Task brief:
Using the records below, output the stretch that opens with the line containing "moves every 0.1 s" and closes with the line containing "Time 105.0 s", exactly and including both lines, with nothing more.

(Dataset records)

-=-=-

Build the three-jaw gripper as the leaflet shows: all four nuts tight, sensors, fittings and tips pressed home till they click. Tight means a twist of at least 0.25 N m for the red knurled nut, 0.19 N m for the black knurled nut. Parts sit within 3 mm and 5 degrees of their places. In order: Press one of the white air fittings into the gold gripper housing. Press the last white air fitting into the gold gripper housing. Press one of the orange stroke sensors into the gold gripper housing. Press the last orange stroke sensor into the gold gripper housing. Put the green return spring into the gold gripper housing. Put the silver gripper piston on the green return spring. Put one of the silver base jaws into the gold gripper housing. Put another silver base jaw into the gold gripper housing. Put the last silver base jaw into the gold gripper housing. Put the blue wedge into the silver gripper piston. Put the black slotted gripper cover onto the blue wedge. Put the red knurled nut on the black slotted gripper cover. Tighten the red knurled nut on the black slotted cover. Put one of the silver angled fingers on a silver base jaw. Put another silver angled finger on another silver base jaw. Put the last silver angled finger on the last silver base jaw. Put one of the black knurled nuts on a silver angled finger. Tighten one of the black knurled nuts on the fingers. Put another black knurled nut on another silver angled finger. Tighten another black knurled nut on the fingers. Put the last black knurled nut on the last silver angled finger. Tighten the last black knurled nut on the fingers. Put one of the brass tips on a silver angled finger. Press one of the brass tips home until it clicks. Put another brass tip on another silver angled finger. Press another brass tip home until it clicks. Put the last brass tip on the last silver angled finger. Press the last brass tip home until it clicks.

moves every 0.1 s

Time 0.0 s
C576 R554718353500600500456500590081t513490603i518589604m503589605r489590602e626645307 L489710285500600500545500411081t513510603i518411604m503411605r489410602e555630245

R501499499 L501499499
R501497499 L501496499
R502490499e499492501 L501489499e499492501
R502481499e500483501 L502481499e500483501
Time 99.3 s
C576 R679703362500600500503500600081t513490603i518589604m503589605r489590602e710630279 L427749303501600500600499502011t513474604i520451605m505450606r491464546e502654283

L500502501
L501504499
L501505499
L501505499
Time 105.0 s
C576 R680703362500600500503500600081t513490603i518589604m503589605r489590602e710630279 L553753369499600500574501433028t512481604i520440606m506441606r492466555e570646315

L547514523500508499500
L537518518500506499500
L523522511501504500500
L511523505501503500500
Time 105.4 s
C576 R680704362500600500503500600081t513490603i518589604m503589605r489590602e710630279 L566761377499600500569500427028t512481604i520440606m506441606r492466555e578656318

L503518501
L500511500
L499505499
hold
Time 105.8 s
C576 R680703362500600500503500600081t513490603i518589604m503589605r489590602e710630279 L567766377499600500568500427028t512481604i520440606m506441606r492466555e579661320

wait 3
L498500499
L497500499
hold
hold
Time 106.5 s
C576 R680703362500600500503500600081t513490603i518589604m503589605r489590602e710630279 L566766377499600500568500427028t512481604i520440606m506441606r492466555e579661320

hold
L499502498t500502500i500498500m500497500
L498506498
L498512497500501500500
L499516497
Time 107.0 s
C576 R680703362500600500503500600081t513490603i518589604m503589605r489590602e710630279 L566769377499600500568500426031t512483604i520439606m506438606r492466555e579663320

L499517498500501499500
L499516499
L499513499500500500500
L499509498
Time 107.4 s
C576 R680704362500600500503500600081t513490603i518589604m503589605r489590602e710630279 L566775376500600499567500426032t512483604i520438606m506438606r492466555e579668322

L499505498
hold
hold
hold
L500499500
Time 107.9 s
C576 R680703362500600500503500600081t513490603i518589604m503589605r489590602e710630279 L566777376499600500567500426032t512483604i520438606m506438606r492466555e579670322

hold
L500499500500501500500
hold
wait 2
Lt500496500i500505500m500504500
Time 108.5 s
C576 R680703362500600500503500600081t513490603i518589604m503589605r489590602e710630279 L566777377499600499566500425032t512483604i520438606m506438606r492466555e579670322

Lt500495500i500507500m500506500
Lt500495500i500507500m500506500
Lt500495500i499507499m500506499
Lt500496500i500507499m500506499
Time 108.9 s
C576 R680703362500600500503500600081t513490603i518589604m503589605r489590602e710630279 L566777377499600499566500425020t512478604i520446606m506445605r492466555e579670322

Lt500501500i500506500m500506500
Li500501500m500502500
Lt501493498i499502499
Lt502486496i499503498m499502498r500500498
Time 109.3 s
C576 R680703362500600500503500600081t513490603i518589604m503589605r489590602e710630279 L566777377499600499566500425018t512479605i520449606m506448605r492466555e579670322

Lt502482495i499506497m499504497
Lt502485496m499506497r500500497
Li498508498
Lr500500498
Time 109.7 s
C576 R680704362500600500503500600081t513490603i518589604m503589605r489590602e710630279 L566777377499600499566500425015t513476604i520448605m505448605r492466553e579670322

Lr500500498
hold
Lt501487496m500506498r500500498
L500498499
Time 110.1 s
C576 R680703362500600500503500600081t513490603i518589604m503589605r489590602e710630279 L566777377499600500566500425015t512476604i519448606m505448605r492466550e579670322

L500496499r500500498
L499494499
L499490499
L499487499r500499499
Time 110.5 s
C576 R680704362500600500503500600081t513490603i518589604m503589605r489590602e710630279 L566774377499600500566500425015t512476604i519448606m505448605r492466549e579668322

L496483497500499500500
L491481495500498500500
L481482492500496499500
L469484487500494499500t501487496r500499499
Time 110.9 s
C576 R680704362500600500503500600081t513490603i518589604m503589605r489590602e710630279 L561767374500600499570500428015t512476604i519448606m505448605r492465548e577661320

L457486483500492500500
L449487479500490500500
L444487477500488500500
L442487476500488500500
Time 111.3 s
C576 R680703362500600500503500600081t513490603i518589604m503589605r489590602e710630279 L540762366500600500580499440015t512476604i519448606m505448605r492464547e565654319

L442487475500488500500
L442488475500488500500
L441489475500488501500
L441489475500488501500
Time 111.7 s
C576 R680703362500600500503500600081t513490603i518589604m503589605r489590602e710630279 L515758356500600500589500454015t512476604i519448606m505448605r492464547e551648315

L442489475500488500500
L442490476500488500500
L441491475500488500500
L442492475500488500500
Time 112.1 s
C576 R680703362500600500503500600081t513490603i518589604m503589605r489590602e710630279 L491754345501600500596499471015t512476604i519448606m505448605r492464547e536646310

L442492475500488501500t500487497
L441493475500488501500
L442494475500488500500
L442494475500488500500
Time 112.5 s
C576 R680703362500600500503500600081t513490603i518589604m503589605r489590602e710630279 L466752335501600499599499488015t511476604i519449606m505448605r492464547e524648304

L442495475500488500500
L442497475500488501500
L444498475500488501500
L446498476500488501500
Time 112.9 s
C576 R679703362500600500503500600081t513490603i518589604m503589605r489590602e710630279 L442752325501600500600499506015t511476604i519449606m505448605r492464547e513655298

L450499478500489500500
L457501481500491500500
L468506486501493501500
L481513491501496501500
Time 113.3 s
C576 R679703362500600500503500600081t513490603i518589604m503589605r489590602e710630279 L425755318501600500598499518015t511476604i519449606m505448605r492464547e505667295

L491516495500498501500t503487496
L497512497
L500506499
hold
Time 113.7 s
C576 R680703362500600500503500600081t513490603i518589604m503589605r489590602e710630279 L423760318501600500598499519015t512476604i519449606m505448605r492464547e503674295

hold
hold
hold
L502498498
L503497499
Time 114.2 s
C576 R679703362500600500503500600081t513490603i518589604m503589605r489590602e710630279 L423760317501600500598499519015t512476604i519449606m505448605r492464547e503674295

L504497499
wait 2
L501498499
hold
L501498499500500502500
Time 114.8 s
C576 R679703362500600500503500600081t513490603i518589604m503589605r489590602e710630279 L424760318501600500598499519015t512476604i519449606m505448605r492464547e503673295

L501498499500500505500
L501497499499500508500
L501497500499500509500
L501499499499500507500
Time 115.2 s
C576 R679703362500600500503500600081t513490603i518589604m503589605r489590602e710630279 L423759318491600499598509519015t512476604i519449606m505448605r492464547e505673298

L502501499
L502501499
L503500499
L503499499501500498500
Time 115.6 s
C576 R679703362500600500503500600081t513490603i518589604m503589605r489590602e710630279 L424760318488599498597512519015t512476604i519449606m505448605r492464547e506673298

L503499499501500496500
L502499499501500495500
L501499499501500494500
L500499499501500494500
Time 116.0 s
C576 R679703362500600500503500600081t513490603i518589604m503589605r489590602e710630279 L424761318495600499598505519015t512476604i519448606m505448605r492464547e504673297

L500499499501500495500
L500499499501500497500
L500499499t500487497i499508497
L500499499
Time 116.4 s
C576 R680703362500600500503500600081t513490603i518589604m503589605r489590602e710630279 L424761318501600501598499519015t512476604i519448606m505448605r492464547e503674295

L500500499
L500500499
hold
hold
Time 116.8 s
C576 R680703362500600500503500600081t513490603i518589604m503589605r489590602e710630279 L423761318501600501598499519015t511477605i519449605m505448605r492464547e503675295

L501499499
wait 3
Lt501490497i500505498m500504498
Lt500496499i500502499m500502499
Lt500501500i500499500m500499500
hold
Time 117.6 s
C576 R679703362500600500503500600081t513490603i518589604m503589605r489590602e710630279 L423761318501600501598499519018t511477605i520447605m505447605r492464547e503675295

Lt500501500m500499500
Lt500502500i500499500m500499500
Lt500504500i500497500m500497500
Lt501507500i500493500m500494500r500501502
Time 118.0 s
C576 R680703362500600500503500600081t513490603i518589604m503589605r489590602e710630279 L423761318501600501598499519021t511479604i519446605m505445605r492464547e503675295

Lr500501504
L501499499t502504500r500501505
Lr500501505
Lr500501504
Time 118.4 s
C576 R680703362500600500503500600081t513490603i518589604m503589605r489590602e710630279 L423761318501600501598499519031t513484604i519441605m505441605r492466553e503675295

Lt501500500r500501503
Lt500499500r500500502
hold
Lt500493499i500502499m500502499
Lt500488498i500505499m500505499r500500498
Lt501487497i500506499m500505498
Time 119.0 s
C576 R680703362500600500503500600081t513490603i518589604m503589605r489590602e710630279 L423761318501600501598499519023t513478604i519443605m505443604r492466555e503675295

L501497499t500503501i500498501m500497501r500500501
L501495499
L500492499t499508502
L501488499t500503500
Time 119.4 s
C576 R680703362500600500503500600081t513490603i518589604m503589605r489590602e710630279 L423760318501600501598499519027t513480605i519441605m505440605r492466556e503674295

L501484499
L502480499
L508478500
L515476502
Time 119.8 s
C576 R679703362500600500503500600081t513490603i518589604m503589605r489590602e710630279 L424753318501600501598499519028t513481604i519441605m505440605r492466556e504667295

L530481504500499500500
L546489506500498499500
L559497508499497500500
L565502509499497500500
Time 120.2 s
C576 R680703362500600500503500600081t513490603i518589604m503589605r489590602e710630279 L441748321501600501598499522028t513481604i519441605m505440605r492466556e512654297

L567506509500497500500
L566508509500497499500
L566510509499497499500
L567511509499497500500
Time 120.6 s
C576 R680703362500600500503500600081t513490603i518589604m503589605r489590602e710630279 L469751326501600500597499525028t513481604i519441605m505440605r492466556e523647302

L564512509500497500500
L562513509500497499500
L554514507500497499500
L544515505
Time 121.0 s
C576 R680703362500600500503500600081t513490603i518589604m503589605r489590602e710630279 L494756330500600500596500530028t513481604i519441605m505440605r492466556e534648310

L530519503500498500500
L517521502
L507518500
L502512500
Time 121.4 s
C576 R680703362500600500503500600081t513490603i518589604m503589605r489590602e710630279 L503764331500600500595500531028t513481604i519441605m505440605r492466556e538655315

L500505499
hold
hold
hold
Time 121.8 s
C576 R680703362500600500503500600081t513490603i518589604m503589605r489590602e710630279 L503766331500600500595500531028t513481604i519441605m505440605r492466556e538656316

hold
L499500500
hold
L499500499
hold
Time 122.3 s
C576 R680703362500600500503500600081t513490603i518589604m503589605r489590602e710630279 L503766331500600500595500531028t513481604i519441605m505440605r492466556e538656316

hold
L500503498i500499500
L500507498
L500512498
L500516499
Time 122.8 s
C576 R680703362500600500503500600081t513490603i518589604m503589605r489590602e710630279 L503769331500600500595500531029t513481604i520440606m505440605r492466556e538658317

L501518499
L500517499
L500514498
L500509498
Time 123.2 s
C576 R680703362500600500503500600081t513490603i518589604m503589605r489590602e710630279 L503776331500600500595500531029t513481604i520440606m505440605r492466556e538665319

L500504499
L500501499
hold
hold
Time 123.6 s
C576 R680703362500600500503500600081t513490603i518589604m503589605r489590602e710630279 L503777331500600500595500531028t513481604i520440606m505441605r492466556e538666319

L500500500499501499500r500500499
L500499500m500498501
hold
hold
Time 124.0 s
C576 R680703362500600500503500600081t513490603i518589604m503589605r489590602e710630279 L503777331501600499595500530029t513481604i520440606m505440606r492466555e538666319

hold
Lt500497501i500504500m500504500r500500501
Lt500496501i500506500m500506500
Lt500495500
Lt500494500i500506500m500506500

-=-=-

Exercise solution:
moves every 0.1 s

Time 0.0 s
C576 R554718353500600500456500590081t513490603i518589604m503589605r489590602e626645307 L489710285500600500545500411081t513510603i518411604m503411605r489410602e555630245

R501499499 L501499499
R501497499 L501496499
R502490499e499492501 L501489499e499492501
R502481499e500483501 L502481499e500483501
Time 99.3 s
C576 R679703362500600500503500600081t513490603i518589604m503589605r489590602e710630279 L427749303501600500600499502011t513474604i520451605m505450606r491464546e502654283

L500502501
L501504499
L501505499
L501505499
Time 105.0 s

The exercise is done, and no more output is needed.